At the moment the systems that don’t allow social care systems and NHS systems to ‘talk’ to each other is a massive barrier to information sharing. We need to look at the basics before getting over-excited about the potential of data sharing. Until the basics of sharing information between local authorities and NHS is solved, anything more imaginative and innovative is impossible.

Can you highlight any examples where data sharing to support patient care is happening effectively?

Um, no – but maybe I’ve just been unlucky.


So that’s the consultation – although it’s based and focused on primary care with a few nods towards other areas, I think it’s important that those who have experience in social care respond to. We need to make our voices heard in order to help the Department of Health understand what life is like for practitioners rather than leaving it to people who sit in rooms deciding to be ‘experts’ on policy without any understanding of the reality of the situation as it occurs.

‘Personalisation Falls Short’ 18/7/13 (8pm BST)

7 07 2013

The first article to discuss is available free here . It is called “Personalisation Falls Short” and was published by British Journal of Social Work 2012 (1-17).

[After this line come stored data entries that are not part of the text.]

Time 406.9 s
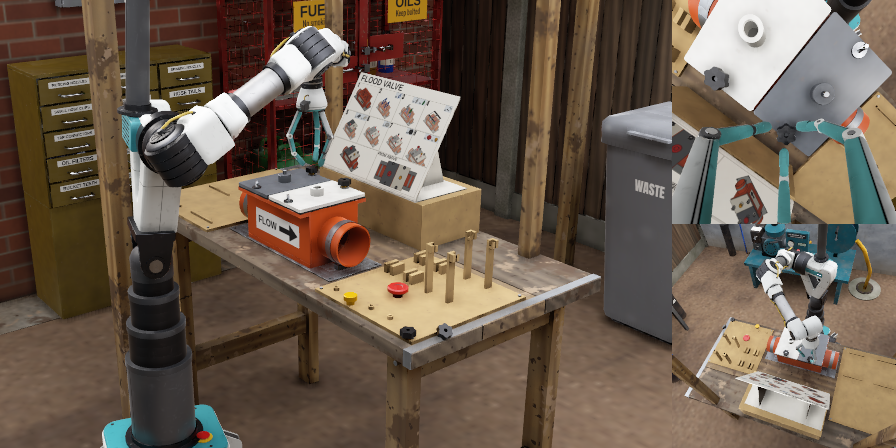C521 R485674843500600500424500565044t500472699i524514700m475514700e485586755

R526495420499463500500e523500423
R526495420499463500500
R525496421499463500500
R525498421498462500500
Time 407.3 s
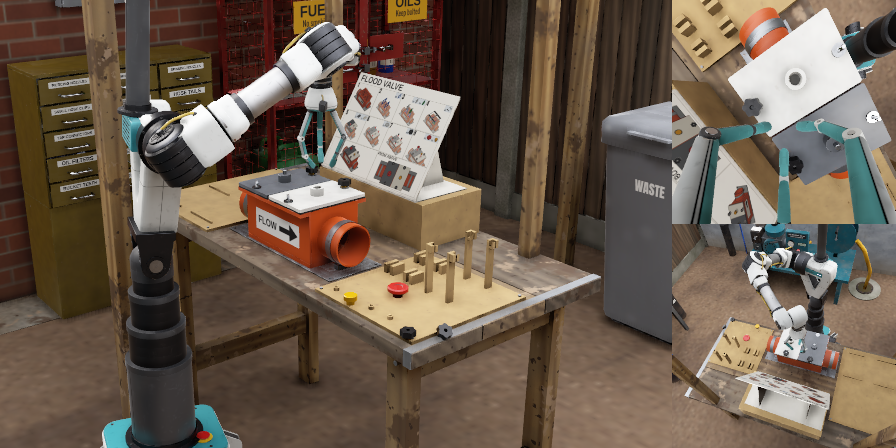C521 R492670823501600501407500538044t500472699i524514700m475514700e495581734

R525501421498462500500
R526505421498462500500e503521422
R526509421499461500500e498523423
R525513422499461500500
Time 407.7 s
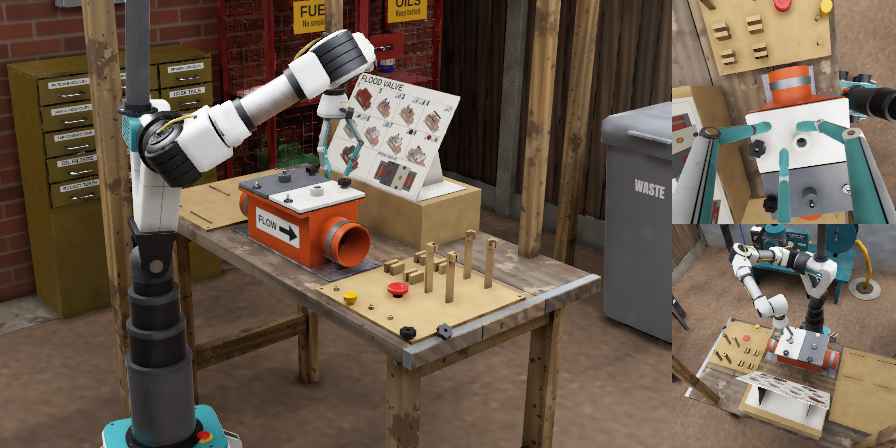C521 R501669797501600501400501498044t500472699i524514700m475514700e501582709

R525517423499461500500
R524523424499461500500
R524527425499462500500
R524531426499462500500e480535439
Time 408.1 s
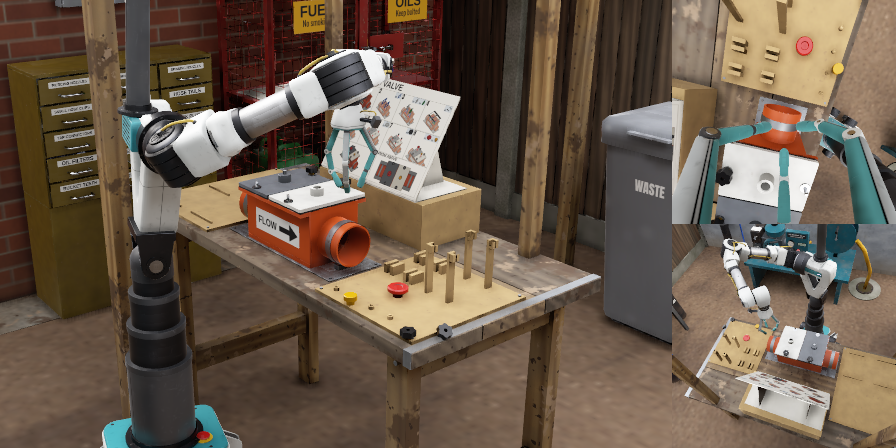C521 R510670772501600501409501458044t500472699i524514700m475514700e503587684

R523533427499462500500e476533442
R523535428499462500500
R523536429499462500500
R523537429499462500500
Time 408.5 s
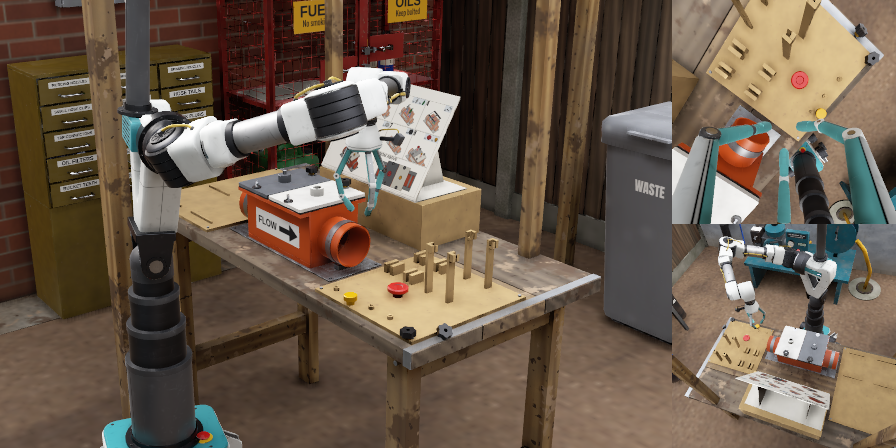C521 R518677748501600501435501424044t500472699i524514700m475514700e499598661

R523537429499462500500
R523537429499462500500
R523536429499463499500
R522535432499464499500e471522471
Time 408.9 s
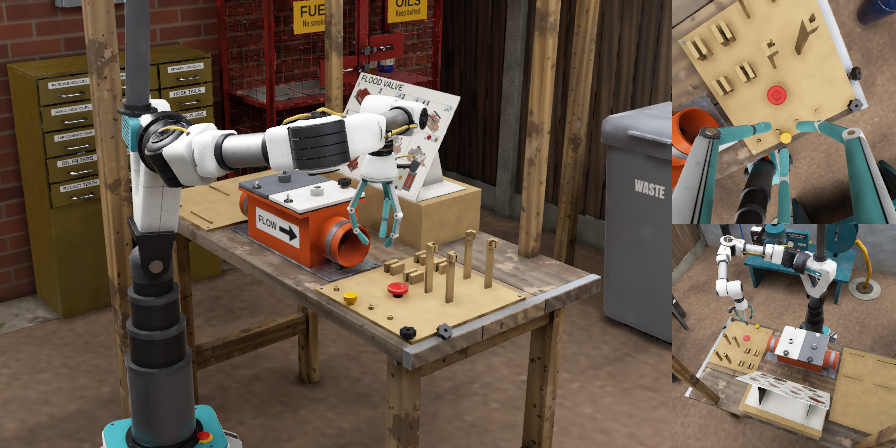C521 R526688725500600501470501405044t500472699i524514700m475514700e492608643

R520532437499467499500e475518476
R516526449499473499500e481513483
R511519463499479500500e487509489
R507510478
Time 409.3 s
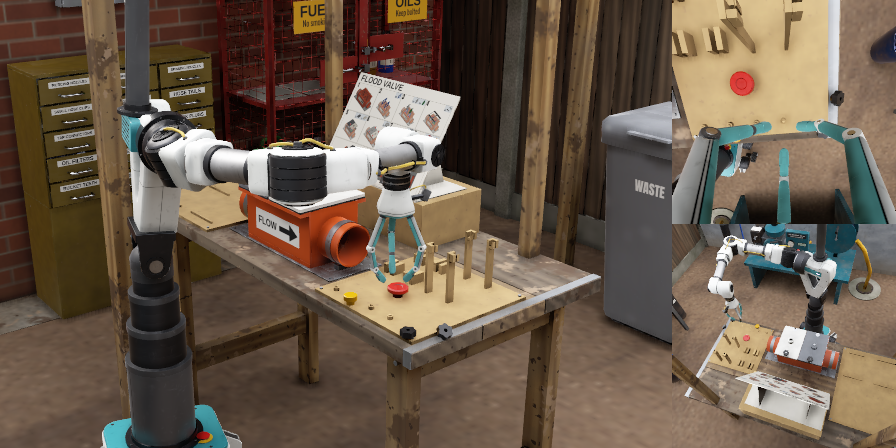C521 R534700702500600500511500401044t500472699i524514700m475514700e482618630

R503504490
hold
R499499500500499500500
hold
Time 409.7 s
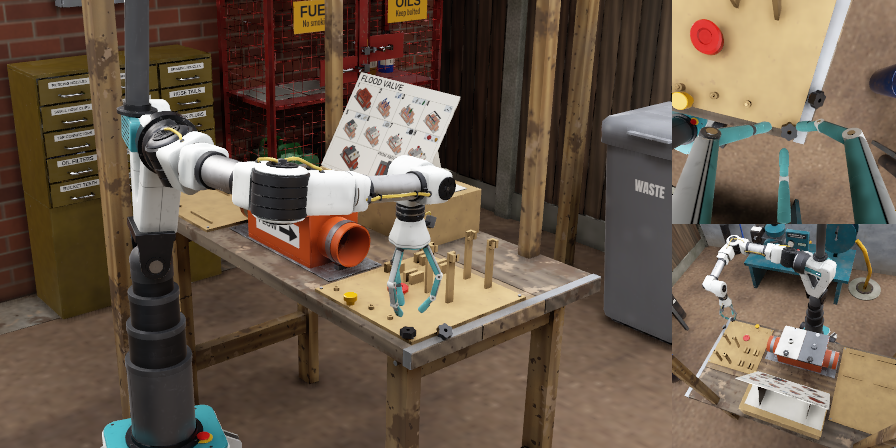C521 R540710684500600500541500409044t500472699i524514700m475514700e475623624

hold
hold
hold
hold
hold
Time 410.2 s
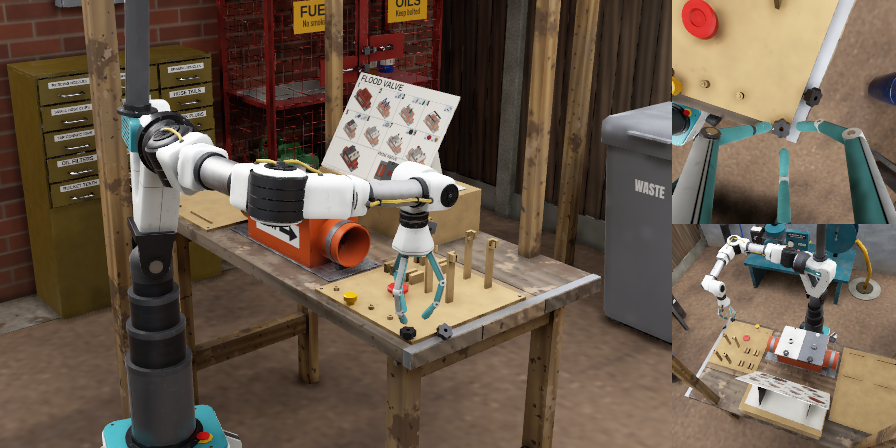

It raises some of the issues of the discrepancies between the ideal and promise of ‘personalisation’ and the practical experiences.


The questions that we will consider is:-

What is ‘personalisation’”? Does the definition in the article work? What would we add/take away? Can we define personalisation in 2 tweets? (there’s a challenge!)

Does this article reflect people’s experiences in practice?

How does the ‘market’ or ‘quasi-market’ affect the practice of personalisation? Do you have any examples from practice (obviously with awareness of confidentiality)?  Where has it worked? Where has it ‘not worked’?

Is Personalisation doomed in a period of cuts? Where does the hope for change lie? How can we, as social workers, affect it?

Is there anything we can do from frontline practice to make ‘things better’?


These are questions off the top of my head but if you have better ones or more interesting ones, add them in the comments. The week of the discussion, I’ll add some more thoughts about the article but go away and read and join me on the 18th July!

What is the Social Work Journal Club?

7 07 2013

I’ve been a social worker for well over a decade now and realise that we have to take responsibility for our own learning when we move away from the dusky, shimmering ivory towers of academia and move into practice.

Social media, and particularly, blogs and twitter offer us new opportunities to converse and discuss issues as they affect us as practising social workers and social care professionals and people who use the services we provide and care for people who use the services we provide. We have so many more opportunities to learn from each other and our different perspectives that it seems a shame not to utilise this fully.

My idea, copying hideously from other similar chats, is to find an article with a social work/social care interest – it might be in an academic journal or a news article or a policy document and to shape a ‘club’ around discussing it, initially every fortnight but that will be decided if anyone else decides to join me!

I don’t want to ‘own’ this but will run the first couple of chats and use this blog to introduce the articles and write about them. Then I hope that it can be a ‘revolving’ choice in the style of a book club. I want to aim at inclusivity and am aware that the best ideas are ‘out there’ so please let me know what you think and if you have any thoughts and ideas for how it could work.

My only ‘rule’ regarding articles discussed is that they must be open access/free to everyone – not everyone has the luxury of Athens access so that’s a really important thing for me.

So that’s what it’s about. It might work – it might not work – but it’ll be a new journey for me and I hope some of you will be able to join me!